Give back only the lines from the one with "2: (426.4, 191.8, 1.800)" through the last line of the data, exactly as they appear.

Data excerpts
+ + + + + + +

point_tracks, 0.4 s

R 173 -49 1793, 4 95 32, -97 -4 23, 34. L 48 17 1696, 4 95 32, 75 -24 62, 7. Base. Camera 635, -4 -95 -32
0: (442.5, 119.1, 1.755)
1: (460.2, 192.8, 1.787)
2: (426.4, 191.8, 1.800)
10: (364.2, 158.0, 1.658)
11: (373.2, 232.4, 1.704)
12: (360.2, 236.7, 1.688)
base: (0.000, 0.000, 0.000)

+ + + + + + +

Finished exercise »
2: (426.4, 191.8, 1.800)
10: (364.2, 158.0, 1.658)
11: (373.2, 232.4, 1.704)
12: (360.2, 236.7, 1.688)
base: (0.000, 0.000, 0.000)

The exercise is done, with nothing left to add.